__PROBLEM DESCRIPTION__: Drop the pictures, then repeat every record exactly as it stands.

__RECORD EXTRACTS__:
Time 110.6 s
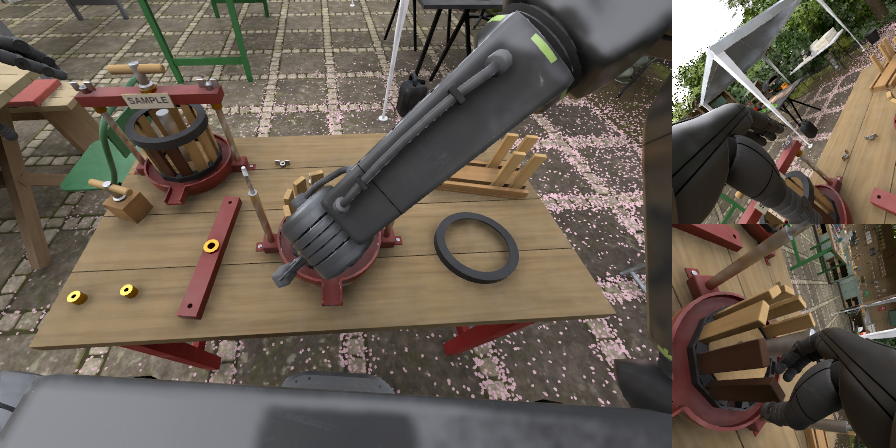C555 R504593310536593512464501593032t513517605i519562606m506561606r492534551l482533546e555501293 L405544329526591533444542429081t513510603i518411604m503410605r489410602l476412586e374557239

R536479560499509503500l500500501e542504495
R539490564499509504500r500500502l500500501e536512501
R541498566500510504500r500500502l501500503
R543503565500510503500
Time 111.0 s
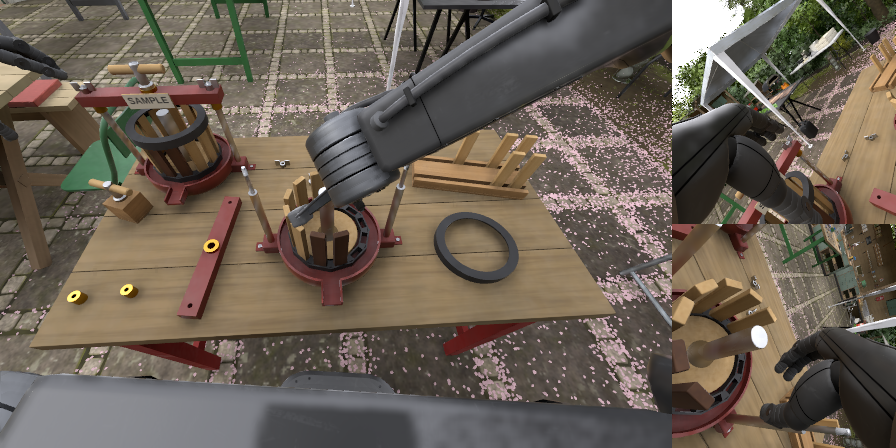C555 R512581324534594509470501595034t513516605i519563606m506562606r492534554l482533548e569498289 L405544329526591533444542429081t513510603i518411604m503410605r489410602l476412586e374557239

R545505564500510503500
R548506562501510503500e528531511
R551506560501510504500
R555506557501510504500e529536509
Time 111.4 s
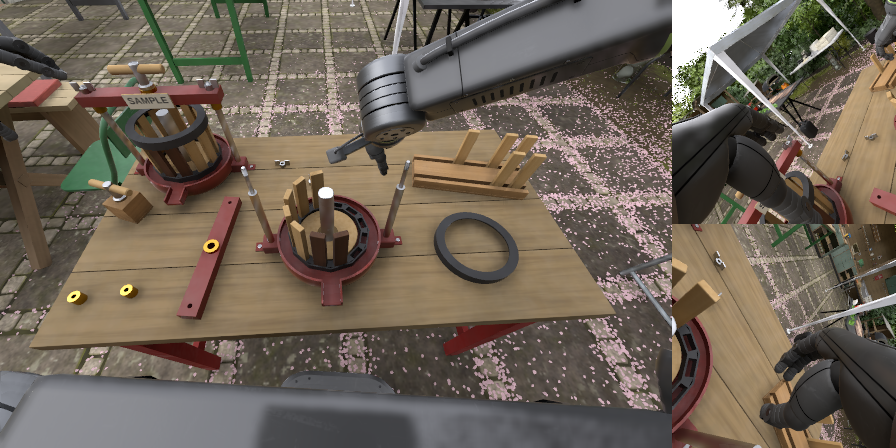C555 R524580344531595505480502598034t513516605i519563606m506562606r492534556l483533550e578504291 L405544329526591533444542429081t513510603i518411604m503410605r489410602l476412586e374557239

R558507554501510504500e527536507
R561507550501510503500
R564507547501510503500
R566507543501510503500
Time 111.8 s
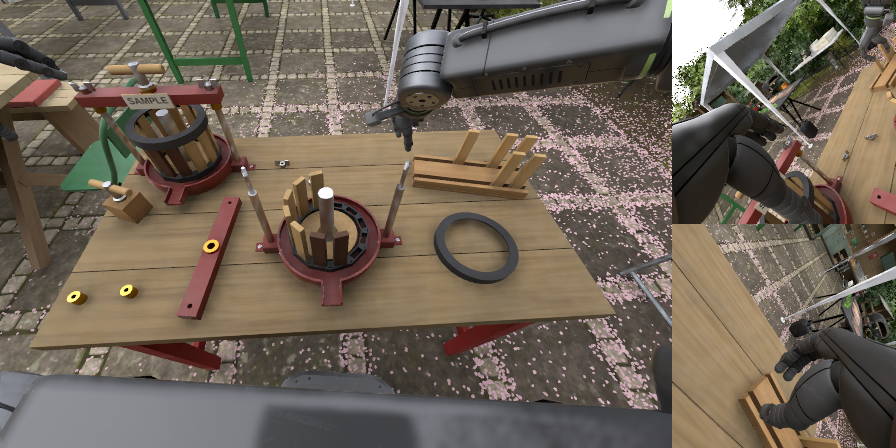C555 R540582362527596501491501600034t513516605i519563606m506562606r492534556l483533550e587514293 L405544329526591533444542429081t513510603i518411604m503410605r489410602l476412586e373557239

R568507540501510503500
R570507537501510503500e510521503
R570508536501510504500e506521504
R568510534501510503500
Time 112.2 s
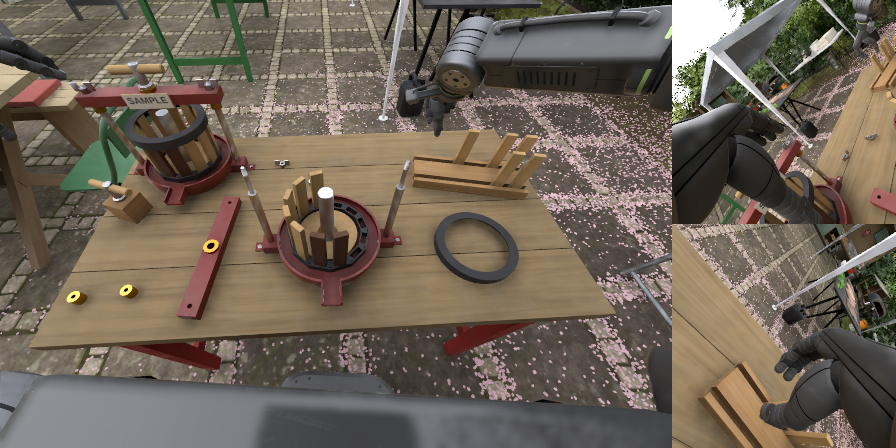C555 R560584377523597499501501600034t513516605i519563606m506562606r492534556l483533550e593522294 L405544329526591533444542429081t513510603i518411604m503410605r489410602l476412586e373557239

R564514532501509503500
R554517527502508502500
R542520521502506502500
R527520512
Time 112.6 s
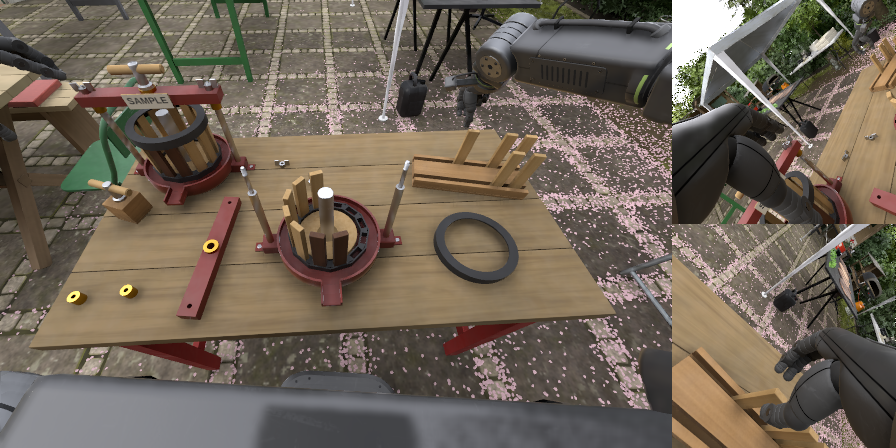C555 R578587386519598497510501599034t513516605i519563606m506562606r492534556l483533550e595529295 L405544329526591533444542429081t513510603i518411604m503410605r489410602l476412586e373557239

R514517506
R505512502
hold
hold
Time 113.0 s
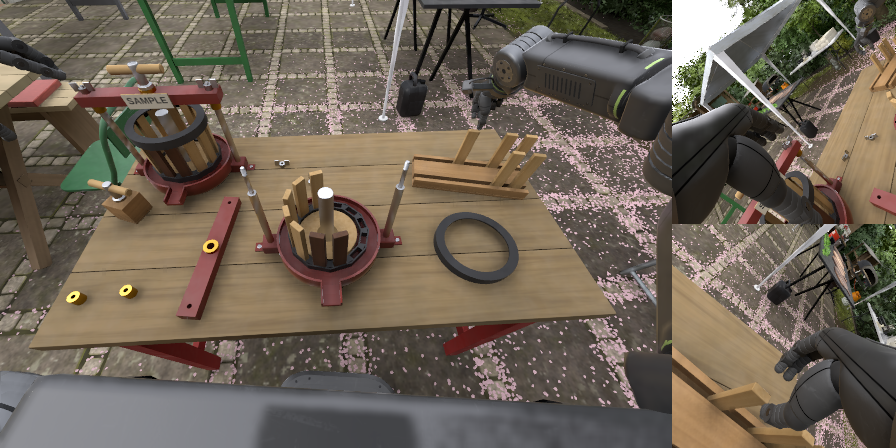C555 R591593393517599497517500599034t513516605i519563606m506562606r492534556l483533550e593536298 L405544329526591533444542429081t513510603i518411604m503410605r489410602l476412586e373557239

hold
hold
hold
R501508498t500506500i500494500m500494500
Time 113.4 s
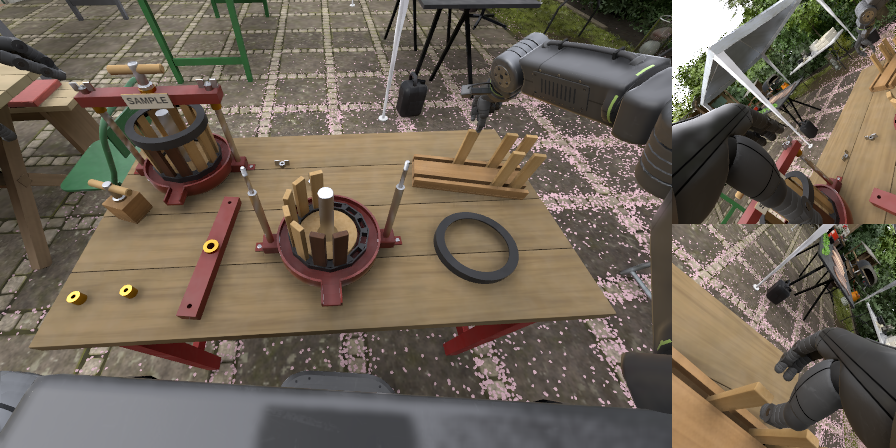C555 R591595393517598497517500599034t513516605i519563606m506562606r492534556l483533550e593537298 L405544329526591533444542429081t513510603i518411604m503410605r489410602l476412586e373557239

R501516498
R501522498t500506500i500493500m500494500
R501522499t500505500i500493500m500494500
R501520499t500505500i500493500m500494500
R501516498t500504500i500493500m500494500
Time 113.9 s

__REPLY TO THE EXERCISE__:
Time 110.6 s
C555 R504593310536593512464501593032t513517605i519562606m506561606r492534551l482533546e555501293 L405544329526591533444542429081t513510603i518411604m503410605r489410602l476412586e374557239

R536479560499509503500l500500501e542504495
R539490564499509504500r500500502l500500501e536512501
R541498566500510504500r500500502l501500503
R543503565500510503500
Time 111.0 s
C555 R512581324534594509470501595034t513516605i519563606m506562606r492534554l482533548e569498289 L405544329526591533444542429081t513510603i518411604m503410605r489410602l476412586e374557239

R545505564500510503500
R548506562501510503500e528531511
R551506560501510504500
R555506557501510504500e529536509
Time 111.4 s
C555 R524580344531595505480502598034t513516605i519563606m506562606r492534556l483533550e578504291 L405544329526591533444542429081t513510603i518411604m503410605r489410602l476412586e374557239

R558507554501510504500e527536507
R561507550501510503500
R564507547501510503500
R566507543501510503500
Time 111.8 s
C555 R540582362527596501491501600034t513516605i519563606m506562606r492534556l483533550e587514293 L405544329526591533444542429081t513510603i518411604m503410605r489410602l476412586e373557239

R568507540501510503500
R570507537501510503500e510521503
R570508536501510504500e506521504
R568510534501510503500
Time 112.2 s
C555 R560584377523597499501501600034t513516605i519563606m506562606r492534556l483533550e593522294 L405544329526591533444542429081t513510603i518411604m503410605r489410602l476412586e373557239

R564514532501509503500
R554517527502508502500
R542520521502506502500
R527520512
Time 112.6 s
C555 R578587386519598497510501599034t513516605i519563606m506562606r492534556l483533550e595529295 L405544329526591533444542429081t513510603i518411604m503410605r489410602l476412586e373557239

R514517506
R505512502
hold
hold
Time 113.0 s
C555 R591593393517599497517500599034t513516605i519563606m506562606r492534556l483533550e593536298 L405544329526591533444542429081t513510603i518411604m503410605r489410602l476412586e373557239

hold
hold
hold
R501508498t500506500i500494500m500494500
Time 113.4 s
C555 R591595393517598497517500599034t513516605i519563606m506562606r492534556l483533550e593537298 L405544329526591533444542429081t513510603i518411604m503410605r489410602l476412586e373557239

R501516498
R501522498t500506500i500493500m500494500
R501522499t500505500i500493500m500494500
R501520499t500505500i500493500m500494500
R501516498t500504500i500493500m500494500
Time 113.9 s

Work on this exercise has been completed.